Greece's official position is at that time that it did not encourage Chams to flee, nor did it oppose their return; it just wanted to try war criminals and collaborators. In 1945, a Greek Special Court on Collaborators condemned 1,930 Chams in absentia (many of them to death), while their immovable property was confiscated by the Greek state. The ownership was not changed, but they were controlled by the Greek National Bank.

In every case, Cham Albanians could not return to Greece, because of the alleged crimes they were charged with and the climate of terror that several nationalist bands, backed by the National Guard, were sustaining in Thesprotia. Also they could not be assured for a fair trial since many who had taken part in the massacres against Chams, now held positions in the Greek Army's Epirus Command. In addition, belonging to opposite political camps, the Chams were unable to ask for their rights.

===Internationalizing the issue===
At the same time, the Committee tried to internationalize the issue, by sending telegrams of protest to several Allied Powers. The sent telegrams to the Soviet, British, American and French military missions, and the Yugoslav Legation in Tirana. The memorandum, adopted in the first congress, was sent also to the London and Paris Conference of Peace, and to the United Nations Assembly on 25 October 1946. Every telegram and memorandum ended with the plea: "Despite protests we have made and the rights we are entitled to, we continue to be in exile, whereas the Greek government has gone all out to establish aliens in our Chameria in order to prevent us from returning home."

==Human relief==
Although, no demand of Chams was answered, the UN Assembly in New York City acknowledged the humanitarian crisis facing the refugees. From September 1945 to the spring of 1947, Albania received a total of US$26 million of assorted goods, materials and equipment from the UN Relief Programme, UNRRA (United Nations' Relief and Rehabilitation Administration). Of this approximately US$1.2 million was allocated specifically for refugees from northern Greece. According to historian Miranda Vickers "it was mainly due to this aid programme that Albania escaped a major famine".

==Aftermath==

In 1951, the Albanian government granted forcefully Cham Albanians the Albanian citizenship and they were forced to integrate to Albanian society, disbanning the committee.
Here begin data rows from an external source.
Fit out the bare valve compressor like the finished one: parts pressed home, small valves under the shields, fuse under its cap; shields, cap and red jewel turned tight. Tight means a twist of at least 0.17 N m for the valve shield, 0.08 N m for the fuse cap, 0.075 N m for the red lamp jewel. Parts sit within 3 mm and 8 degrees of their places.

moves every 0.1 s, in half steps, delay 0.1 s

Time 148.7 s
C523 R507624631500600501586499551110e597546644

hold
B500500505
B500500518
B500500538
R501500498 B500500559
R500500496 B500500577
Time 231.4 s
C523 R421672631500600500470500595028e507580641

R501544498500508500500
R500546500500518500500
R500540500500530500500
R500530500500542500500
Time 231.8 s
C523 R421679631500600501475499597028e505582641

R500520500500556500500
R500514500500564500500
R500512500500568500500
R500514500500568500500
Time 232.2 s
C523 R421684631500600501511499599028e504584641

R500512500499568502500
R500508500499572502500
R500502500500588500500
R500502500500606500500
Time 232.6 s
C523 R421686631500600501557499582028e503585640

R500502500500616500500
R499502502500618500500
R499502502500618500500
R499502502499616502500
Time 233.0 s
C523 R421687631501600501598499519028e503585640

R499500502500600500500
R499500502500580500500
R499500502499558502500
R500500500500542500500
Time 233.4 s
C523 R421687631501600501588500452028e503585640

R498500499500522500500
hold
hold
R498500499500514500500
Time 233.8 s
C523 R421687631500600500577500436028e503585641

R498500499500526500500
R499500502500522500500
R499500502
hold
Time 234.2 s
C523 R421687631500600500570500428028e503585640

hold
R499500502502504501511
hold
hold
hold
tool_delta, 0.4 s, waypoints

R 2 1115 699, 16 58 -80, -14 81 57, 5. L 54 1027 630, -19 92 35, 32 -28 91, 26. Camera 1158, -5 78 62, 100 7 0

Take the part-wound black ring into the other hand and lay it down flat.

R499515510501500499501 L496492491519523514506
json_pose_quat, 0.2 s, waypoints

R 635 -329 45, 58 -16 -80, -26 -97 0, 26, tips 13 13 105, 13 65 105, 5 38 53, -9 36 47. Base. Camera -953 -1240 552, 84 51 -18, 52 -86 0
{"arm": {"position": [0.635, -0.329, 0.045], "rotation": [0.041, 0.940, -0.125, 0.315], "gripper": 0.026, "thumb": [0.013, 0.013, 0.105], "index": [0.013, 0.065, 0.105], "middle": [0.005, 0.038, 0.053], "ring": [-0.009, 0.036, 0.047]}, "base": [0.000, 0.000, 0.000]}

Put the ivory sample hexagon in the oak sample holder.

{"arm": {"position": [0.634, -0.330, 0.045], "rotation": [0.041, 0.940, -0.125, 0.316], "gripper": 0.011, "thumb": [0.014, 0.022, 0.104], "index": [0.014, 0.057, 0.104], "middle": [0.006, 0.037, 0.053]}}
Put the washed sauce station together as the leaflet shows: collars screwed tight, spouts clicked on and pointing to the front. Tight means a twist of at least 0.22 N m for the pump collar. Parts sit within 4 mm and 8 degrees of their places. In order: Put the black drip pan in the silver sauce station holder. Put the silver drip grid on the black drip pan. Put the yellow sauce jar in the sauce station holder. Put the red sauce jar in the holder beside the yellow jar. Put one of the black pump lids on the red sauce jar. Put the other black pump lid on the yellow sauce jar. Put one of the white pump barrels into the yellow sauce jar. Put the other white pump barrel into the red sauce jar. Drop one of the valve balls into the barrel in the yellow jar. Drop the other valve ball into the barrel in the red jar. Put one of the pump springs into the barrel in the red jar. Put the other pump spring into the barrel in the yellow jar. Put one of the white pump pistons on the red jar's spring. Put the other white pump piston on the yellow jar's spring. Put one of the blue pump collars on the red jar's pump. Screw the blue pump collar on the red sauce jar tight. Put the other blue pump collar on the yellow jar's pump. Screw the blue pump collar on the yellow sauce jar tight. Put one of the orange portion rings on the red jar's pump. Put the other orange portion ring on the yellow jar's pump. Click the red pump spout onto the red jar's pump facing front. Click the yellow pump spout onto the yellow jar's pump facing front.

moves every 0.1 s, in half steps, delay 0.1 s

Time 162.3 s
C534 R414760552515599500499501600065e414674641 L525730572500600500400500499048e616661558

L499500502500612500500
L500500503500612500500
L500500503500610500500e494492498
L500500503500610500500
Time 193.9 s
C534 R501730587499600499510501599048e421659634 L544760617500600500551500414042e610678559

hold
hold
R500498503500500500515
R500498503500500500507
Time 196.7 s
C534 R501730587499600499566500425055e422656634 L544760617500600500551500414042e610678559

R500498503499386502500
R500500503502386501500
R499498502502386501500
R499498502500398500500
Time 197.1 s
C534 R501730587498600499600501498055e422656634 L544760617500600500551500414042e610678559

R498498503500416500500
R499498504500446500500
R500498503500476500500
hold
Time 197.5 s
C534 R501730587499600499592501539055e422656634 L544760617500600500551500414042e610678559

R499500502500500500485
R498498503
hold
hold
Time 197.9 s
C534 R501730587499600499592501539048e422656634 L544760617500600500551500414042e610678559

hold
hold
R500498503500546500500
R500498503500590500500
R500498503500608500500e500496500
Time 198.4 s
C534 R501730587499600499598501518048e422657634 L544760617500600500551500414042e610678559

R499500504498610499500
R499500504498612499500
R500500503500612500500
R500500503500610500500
Despite this many Chams still regard themselves as refugees deprived of their Greek citizenship and the right to return to their property in Greece. Until 1991, Cham Albanians had no right to be organized and the Cham Issue was not discussed neither by the Albanian Government, nor by the Greek one.

In 1953, Greece passed a law, that considered the Cham's agricultural properties as abandoned, and thus confiscated them. A year later, all urban properties were confiscated too. In 1974, the Greek citizenship of Cham Albanians taken off them, by the law on refugees.

The Albanian communist government was criticized for its international reactions. Actually, according to historians, the controversial Cham issue has lain dormant in recent years and none of the post-war Albanian governments, whether communist, democratic or socialist, have ventured to try to make it a key issue in bilateral relations with Greece. Many Chams were persecuted by the Albanian Communist regime, which, like the Greeks, believed that they had collaborated with the Italians and Germans during the Second World War. Many were therefore forced to flee to the United States, creating a new diaspora of Cham Albanians.

The Cham issue would regain momentum only in 1991, when the communist regime collapsed, and the National Political Association "Çamëria" was established.